BOX ES. 1 Security Practices Recommended for Immediate Implementation
This box summarizes a discussion of practices recommended in Chapter 6 of this report. Readers should read Chapter 16 in full for the complete detail, argumentation, and support for these measures.
Technical Practices and Procedures
Individual authentication of users. To establish individual accountability, every individual in an organization should have a unique identifier (or log-on ID) for use in logging onto the organization's information systems. Strict procedures should be established for issuing and revoking identifiers. Where appropriate, computer workstations should be programmed to automatically log off if left idle for a specified period of time.
Access controls. Procedures should be in place for ensuring that users can access and retrieve only that information that they have a legitimate need to know. Audit trails. Organizations should maintain in retrievable and usable form audit trails that log all accesses to clinical information. The logs should include the date and time of access, the information or record accessed, and the user ID under which access occurred. Organizations that provide health care to their own employees should enable employees to conduct audits of accesses to their own health records. Organizations should establish procedures for reviewing audit logs to detect inappropriate accesses.

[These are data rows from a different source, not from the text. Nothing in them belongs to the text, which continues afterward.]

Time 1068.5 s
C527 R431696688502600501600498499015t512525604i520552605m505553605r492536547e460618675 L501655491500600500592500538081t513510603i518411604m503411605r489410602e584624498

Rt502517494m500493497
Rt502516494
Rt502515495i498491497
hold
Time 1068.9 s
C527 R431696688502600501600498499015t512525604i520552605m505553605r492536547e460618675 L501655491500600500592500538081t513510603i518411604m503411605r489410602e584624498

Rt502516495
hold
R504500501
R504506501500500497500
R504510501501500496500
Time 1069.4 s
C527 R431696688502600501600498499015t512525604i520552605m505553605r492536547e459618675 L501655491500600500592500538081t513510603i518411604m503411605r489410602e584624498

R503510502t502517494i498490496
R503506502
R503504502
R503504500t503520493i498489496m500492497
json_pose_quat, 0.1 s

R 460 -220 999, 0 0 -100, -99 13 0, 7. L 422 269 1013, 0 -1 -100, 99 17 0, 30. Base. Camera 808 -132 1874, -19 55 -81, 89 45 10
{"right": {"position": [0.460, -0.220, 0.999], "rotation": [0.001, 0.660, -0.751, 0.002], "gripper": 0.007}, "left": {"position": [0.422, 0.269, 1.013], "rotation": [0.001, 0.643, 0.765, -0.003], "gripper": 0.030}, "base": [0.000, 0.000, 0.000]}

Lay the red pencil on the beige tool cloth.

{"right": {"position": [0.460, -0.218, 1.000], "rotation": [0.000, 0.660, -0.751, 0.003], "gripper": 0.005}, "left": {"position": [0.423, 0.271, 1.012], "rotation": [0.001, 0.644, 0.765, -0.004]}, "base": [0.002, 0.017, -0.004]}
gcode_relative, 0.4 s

Physical security and disaster recovery. Organizations should limit unauthorized physical access to computer systems, displays, networks, and medical records; they should plan for providing basic system functions and ensuring access to medical records in the event of an emergency (whether a natural disaster or a computer failure); they should store backup data in safe places or in encrypted form.
Protection of remote access points. Organizations with centralized Internet connections should install a firewall that provides strong, centralized security and allows outside access to only hose systems critical to outside users. Organizations with multiple access points should consider other forms of protection to protect the host machines that allow external connections. Organizations should also require a secure authentication process for remote and mobile users such as those using home computers. Organizations that do not implement either of these approaches should allow remote access only over dedicated lines.

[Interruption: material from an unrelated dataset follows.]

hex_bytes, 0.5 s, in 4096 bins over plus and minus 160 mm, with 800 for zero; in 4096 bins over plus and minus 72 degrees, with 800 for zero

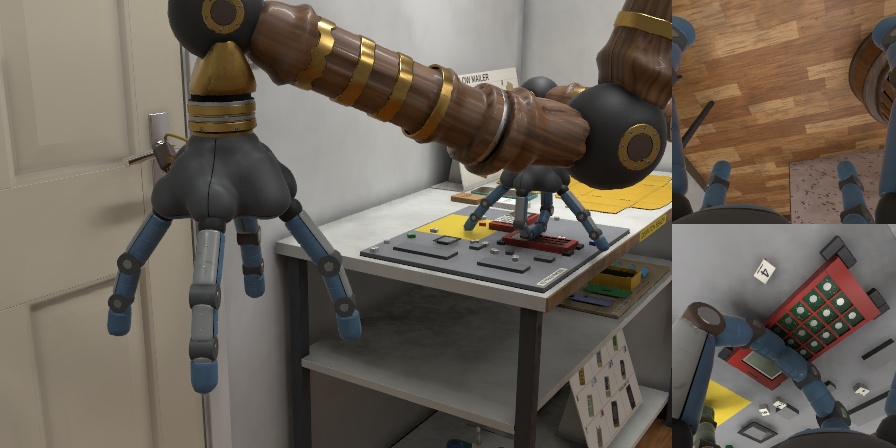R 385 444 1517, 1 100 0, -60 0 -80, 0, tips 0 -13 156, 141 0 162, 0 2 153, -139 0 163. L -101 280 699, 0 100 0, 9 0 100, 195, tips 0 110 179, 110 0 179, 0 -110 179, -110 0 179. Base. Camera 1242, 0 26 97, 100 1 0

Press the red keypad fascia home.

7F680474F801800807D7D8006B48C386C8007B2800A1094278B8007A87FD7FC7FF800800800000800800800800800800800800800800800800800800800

Protection of external electronic communications. Organizations should encrypt all patient-identifiable information before transmitting it over public networks, such as the Internet. Organizations that do not meet this requirement either should refrain from transmitting information electronically outside the organization or should do so only over secure dedicated lines. Policies should be in place to discourage the inclusion of patient identifiable information in unencrypted e-mail.